“Fedele alla mia vita”. Così si presenta mamma Zaira, che pensando al passato non vede rimpianti ma solo l’amore donato e ricevuto dai suoi 30 figli. No, il suo nome non è da ricercare nel libro dei primati, da sfogliare in prossimità della festa della mamma. Quella di Zaira è stata una maternità diversa, una “maternità di vocazione”. Chi conosce Nomadelfia, la comunità fondata da don Zeno Saltini nel 1947, sa che il popolo dei fedeli in oltre settanta anni ha accolto centinaia di bambini orfani o bisognosi. Nell’Italia povera e distrutta del secondo dopoguerra, nello stesso luogo dove in tanti avevano trovato la morte, il campo di concentramento di Fossoli vicino Carpi, i ‘Piccoli Apostoli’, i primissimi membri della comunità, fondano un nuovo modo di vivere, ispirato al Vangelo.
Fra quei fedeli c’è anche Zaira, allora neanche ventenne, cresciuta nella provincia riminese. “Avevo da poco preso la licenza delle magistrali e don Zeno mi invitò a far scuola ai suoi bambini. È nato subito un rapporto bello, di fraternità e amicizia”, racconta oggi al Sir con lucidità e una voce squillante, a dispetto dei 94 anni. “Ho scoperto allora la mia vocazione alla quale sono rimasta fedele. Ho deciso di accogliere i figli”. Zaira non nasconde come sia stato difficile spiegare la decisione alla sua famiglia, nel contesto sociale e culturale dell’epoca.
L’inizio è stato subito prorompente: a Roma, nel 1948, la comunità raduna gli orfani delle borgate e li porta in treno a Fossoli, verso una nuova vita piena di amore e accoglienza. “Erano 120 bambini – ricorda – un intero vagone delle Ferrovie dello Stato fu destinato allo scopo. A me furono affidate otto bambine, da uno a nove anni. La nostra era una vita di fraternità e apostolato, abbiamo cercato noi quei figli che avevano più bisogno”. Ancora oggi, dopo 74 anni di maternità di vocazione, Zaira vive nella comunità di Nomadelfia, trasferita nel frattempo nei pressi di Grosseto.

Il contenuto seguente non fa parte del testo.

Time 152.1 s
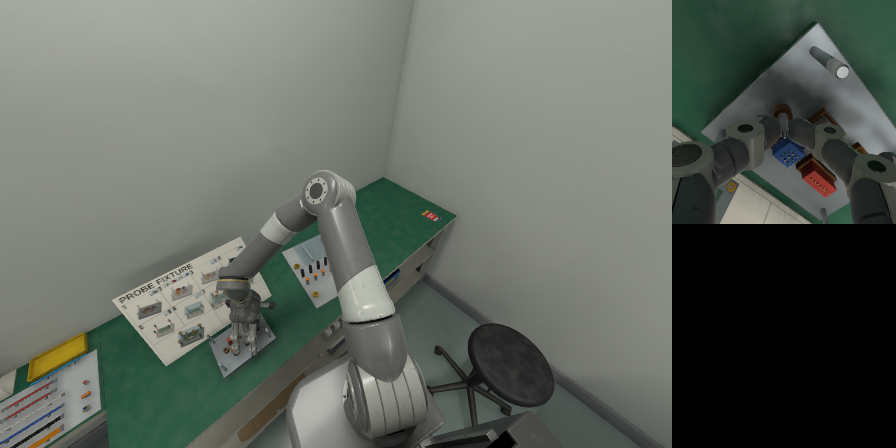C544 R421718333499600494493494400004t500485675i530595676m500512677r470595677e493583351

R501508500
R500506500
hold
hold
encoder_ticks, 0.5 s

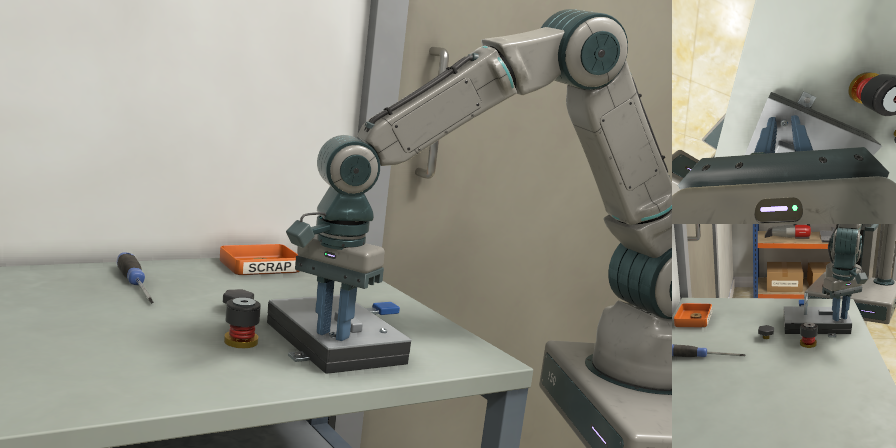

“Sono divenuta nonna, bisnonna e trisavola di oltre cento nipoti. Non mi sono mai sposata. Sono stata fedele alla mia vita di mamma. Non ho vissuto da sola e i problemi li ho sempre affrontati insieme agli altri”. Le leggi per gli affidamenti dei minori sono cambiate negli anni. Ma i bambini di allora erano diversi da quelli di oggi? “Forse sì – risponde – avevano bisogno di essere amati. I primi giorni sono stati difficili perché non si conoscevano fra loro ma poi si sono voluti tanto bene. Posso dire di avere dei figli che si sentono veramente fratelli, che si vogliono bene. Vivono un rapporto di vita che è superiore, nato dalla fede”.

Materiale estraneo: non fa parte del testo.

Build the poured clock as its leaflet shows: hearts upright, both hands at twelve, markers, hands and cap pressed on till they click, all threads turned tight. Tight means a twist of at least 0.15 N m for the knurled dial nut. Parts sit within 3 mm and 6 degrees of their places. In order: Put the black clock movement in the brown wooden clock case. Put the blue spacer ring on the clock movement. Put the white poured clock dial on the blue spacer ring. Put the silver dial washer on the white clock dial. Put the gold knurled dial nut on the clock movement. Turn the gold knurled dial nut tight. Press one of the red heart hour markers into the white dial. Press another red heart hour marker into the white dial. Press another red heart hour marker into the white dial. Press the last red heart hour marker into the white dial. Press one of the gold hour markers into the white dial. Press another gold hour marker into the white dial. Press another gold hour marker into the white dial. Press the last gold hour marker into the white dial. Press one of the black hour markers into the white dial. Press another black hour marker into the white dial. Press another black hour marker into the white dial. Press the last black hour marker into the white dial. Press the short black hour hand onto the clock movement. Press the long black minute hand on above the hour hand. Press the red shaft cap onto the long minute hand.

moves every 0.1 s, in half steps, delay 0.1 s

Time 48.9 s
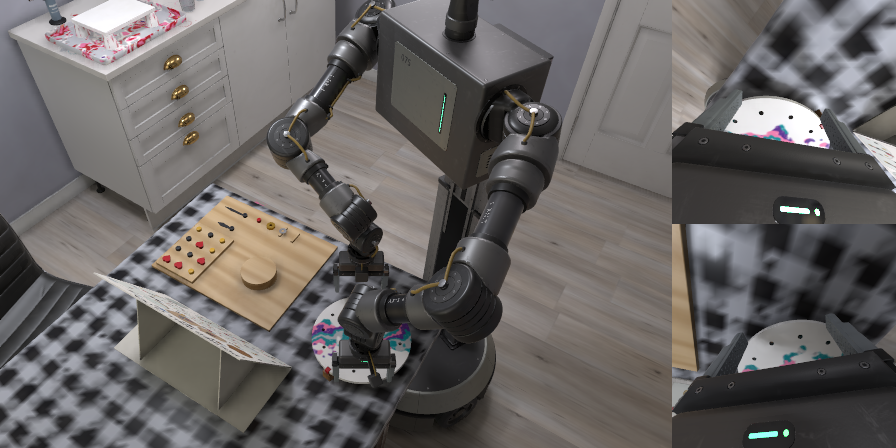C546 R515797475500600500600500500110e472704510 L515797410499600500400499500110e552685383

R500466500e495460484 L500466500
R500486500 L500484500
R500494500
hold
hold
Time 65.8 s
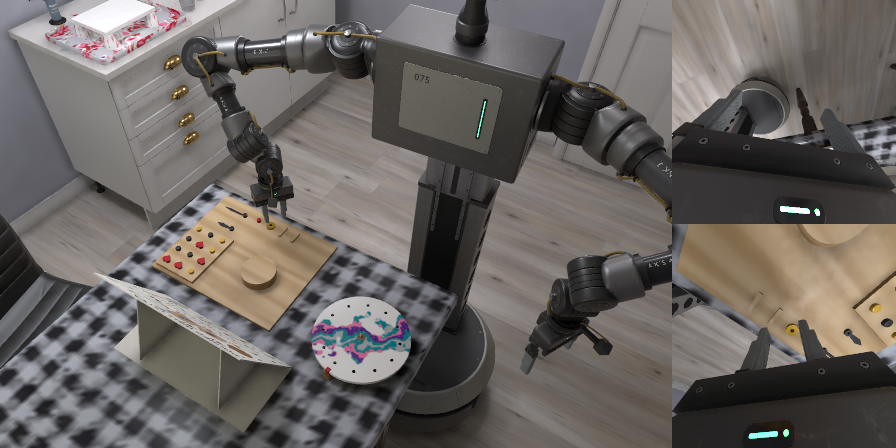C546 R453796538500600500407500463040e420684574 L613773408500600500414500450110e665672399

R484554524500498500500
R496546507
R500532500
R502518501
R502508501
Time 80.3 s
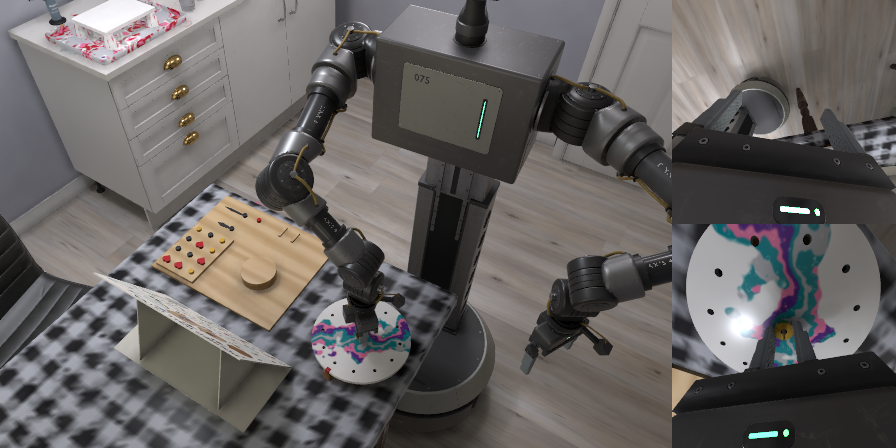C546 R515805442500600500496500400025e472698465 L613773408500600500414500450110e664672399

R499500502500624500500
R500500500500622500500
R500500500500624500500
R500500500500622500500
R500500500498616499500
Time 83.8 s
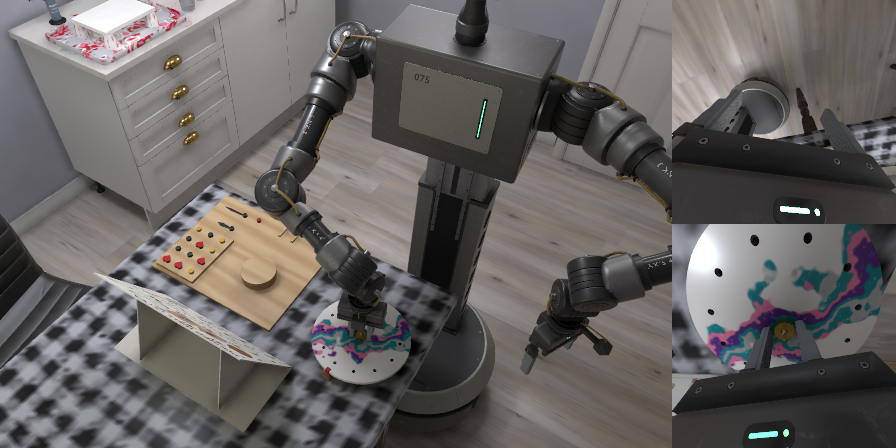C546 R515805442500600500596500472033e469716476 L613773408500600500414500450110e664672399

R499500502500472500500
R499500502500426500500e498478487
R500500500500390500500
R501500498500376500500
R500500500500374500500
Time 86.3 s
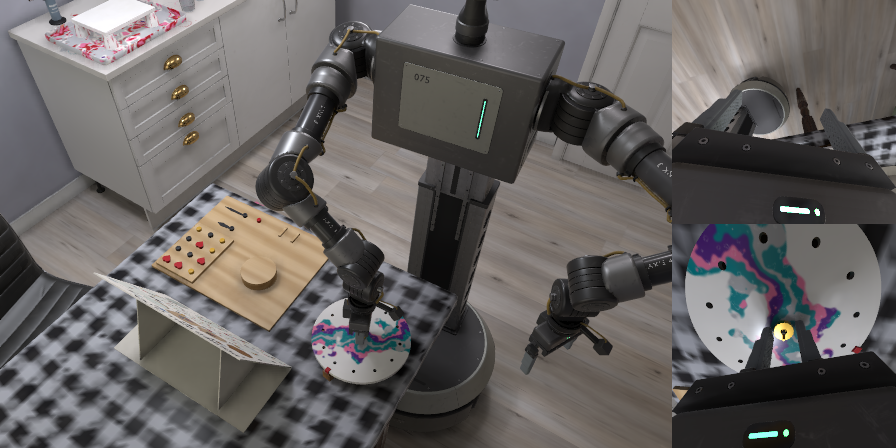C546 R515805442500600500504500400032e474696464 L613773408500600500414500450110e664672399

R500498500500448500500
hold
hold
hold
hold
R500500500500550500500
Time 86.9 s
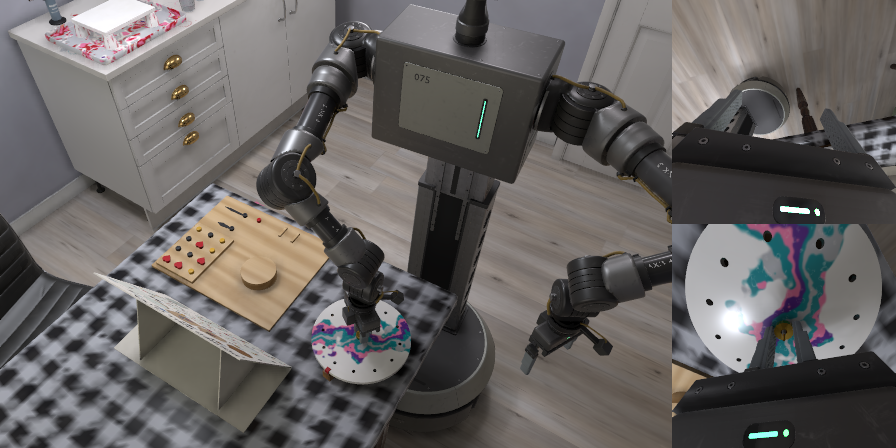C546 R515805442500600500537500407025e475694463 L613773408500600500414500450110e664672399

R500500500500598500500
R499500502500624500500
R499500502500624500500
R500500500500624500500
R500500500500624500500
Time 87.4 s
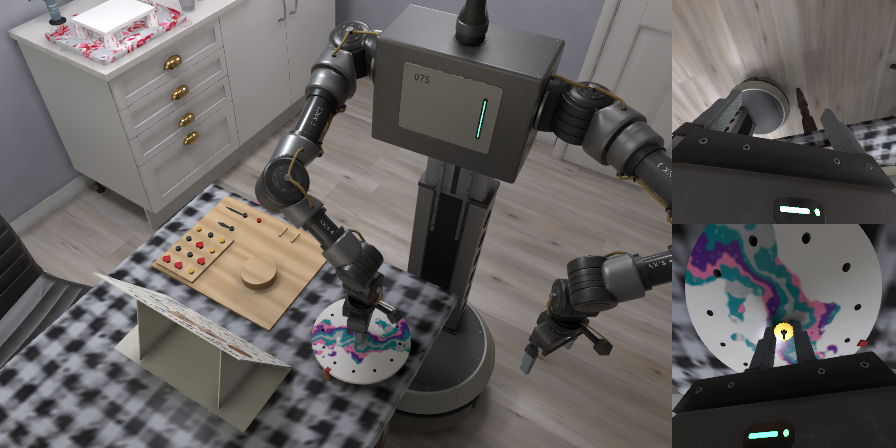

Contrasti e momenti di crisi ci sono stati, indubbiamente. “Nessuno è perfetto ma il nostro rapporto è soprattutto fraterno. La nostra missione è portare un senso di fraternità fra i popoli, specie oggi in cui nemmeno nelle famiglie c’è sempre amore”. Sul compito che ha assolto non ha dubbi: “Non dobbiamo crescere dei nomadelfi (nome degli abitanti della comunità, ndr) ma donne e uomini liberi, capaci di scegliere la loro vita. Non si impone loro di fermarsi a Nomadelfia, sono liberi di andare e vivere come vogliono”.
La gioia più grande? “Che i miei figli siano diventati più bravi di me”, risponde sicura. In una vita così lunga ci sono stati anche momenti tristi: “È stata una vita di grande povertà dove però c’era quella che io chiamo la ‘forza novella’ cioè la spinta a fare, a non disperare”. E la sofferenza? Zaira ricorda la morte di uno dei figli a quasi un anno, per una meningite fulminante. “È stato il primo grande dolore della mia vita. È andato in fondo ma è sempre rimasto vivo e quando ne parlo riappare subito”, dice commossa.
Per lei, una festa della mamma è già stata in parte celebrata perché lo scorso 24 aprile nella comunità è stato ricordato l’inizio della sua lunga storia. In quella occasione, Zaira ha voluto lasciare una testimonianza scritta, in cui ripercorre gli attimi salienti di un’esperienza di mamma fuori dal comune. “La mia maternità – scrive nel memorandum – si è manifestata amando e cercando di educare tutti i figli e non solo della mia famiglia, ma anche vivendo la mia vocazione di maternità virginea all’interno del popolo di Nomadelfia. Voltandomi indietro nella mia vita, una vita vissuta in tanta povertà, ho la sensazione d’aver vissuto la più grande ricchezza che, vivendo sulla terra, si possa raggiungere”.